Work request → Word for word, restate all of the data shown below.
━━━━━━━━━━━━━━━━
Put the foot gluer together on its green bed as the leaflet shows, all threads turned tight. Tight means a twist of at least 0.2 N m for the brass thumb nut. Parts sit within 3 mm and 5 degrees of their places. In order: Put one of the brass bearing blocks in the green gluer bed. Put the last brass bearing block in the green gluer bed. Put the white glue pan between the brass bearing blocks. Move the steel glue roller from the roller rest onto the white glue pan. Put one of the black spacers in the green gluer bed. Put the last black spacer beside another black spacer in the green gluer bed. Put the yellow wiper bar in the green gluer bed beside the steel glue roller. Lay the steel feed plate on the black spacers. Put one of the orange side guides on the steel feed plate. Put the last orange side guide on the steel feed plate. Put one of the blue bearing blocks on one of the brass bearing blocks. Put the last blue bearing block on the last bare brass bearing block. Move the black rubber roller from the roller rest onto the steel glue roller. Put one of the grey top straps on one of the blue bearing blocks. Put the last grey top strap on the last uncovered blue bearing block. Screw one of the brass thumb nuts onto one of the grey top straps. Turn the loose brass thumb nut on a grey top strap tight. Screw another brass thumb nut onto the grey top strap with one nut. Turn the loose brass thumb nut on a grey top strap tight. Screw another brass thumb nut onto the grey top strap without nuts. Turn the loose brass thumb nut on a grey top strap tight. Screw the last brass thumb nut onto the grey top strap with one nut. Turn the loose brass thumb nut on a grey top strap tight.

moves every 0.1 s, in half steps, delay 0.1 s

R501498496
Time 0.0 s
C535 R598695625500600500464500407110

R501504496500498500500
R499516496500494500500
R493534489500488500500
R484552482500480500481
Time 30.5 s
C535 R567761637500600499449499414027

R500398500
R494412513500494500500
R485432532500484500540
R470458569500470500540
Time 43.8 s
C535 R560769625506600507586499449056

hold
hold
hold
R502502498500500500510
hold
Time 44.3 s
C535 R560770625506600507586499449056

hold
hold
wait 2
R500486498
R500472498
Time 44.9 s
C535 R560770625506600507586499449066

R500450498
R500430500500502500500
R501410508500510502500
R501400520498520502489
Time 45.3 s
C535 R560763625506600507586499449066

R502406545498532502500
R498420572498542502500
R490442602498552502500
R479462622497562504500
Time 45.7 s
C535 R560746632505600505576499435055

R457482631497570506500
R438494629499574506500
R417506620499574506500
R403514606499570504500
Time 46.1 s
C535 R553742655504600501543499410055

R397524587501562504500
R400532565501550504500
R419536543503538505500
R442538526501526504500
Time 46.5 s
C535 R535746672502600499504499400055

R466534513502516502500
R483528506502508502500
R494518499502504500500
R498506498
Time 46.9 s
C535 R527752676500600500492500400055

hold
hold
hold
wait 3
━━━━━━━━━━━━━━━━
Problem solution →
Put the foot gluer together on its green bed as the leaflet shows, all threads turned tight. Tight means a twist of at least 0.2 N m for the brass thumb nut. Parts sit within 3 mm and 5 degrees of their places. In order: Put one of the brass bearing blocks in the green gluer bed. Put the last brass bearing block in the green gluer bed. Put the white glue pan between the brass bearing blocks. Move the steel glue roller from the roller rest onto the white glue pan. Put one of the black spacers in the green gluer bed. Put the last black spacer beside another black spacer in the green gluer bed. Put the yellow wiper bar in the green gluer bed beside the steel glue roller. Lay the steel feed plate on the black spacers. Put one of the orange side guides on the steel feed plate. Put the last orange side guide on the steel feed plate. Put one of the blue bearing blocks on one of the brass bearing blocks. Put the last blue bearing block on the last bare brass bearing block. Move the black rubber roller from the roller rest onto the steel glue roller. Put one of the grey top straps on one of the blue bearing blocks. Put the last grey top strap on the last uncovered blue bearing block. Screw one of the brass thumb nuts onto one of the grey top straps. Turn the loose brass thumb nut on a grey top strap tight. Screw another brass thumb nut onto the grey top strap with one nut. Turn the loose brass thumb nut on a grey top strap tight. Screw another brass thumb nut onto the grey top strap without nuts. Turn the loose brass thumb nut on a grey top strap tight. Screw the last brass thumb nut onto the grey top strap with one nut. Turn the loose brass thumb nut on a grey top strap tight.

moves every 0.1 s, in half steps, delay 0.1 s

R501498496
Time 0.0 s
C535 R598695625500600500464500407110

R501504496500498500500
R499516496500494500500
R493534489500488500500
R484552482500480500481
Time 30.5 s
C535 R567761637500600499449499414027

R500398500
R494412513500494500500
R485432532500484500540
R470458569500470500540
Time 43.8 s
C535 R560769625506600507586499449056

hold
hold
hold
R502502498500500500510
hold
Time 44.3 s
C535 R560770625506600507586499449056

hold
hold
wait 2
R500486498
R500472498
Time 44.9 s
C535 R560770625506600507586499449066

R500450498
R500430500500502500500
R501410508500510502500
R501400520498520502489
Time 45.3 s
C535 R560763625506600507586499449066

R502406545498532502500
R498420572498542502500
R490442602498552502500
R479462622497562504500
Time 45.7 s
C535 R560746632505600505576499435055

R457482631497570506500
R438494629499574506500
R417506620499574506500
R403514606499570504500
Time 46.1 s
C535 R553742655504600501543499410055

R397524587501562504500
R400532565501550504500
R419536543503538505500
R442538526501526504500
Time 46.5 s
C535 R535746672502600499504499400055

R466534513502516502500
R483528506502508502500
R494518499502504500500
R498506498
Time 46.9 s
C535 R527752676500600500492500400055

hold
hold
hold
wait 3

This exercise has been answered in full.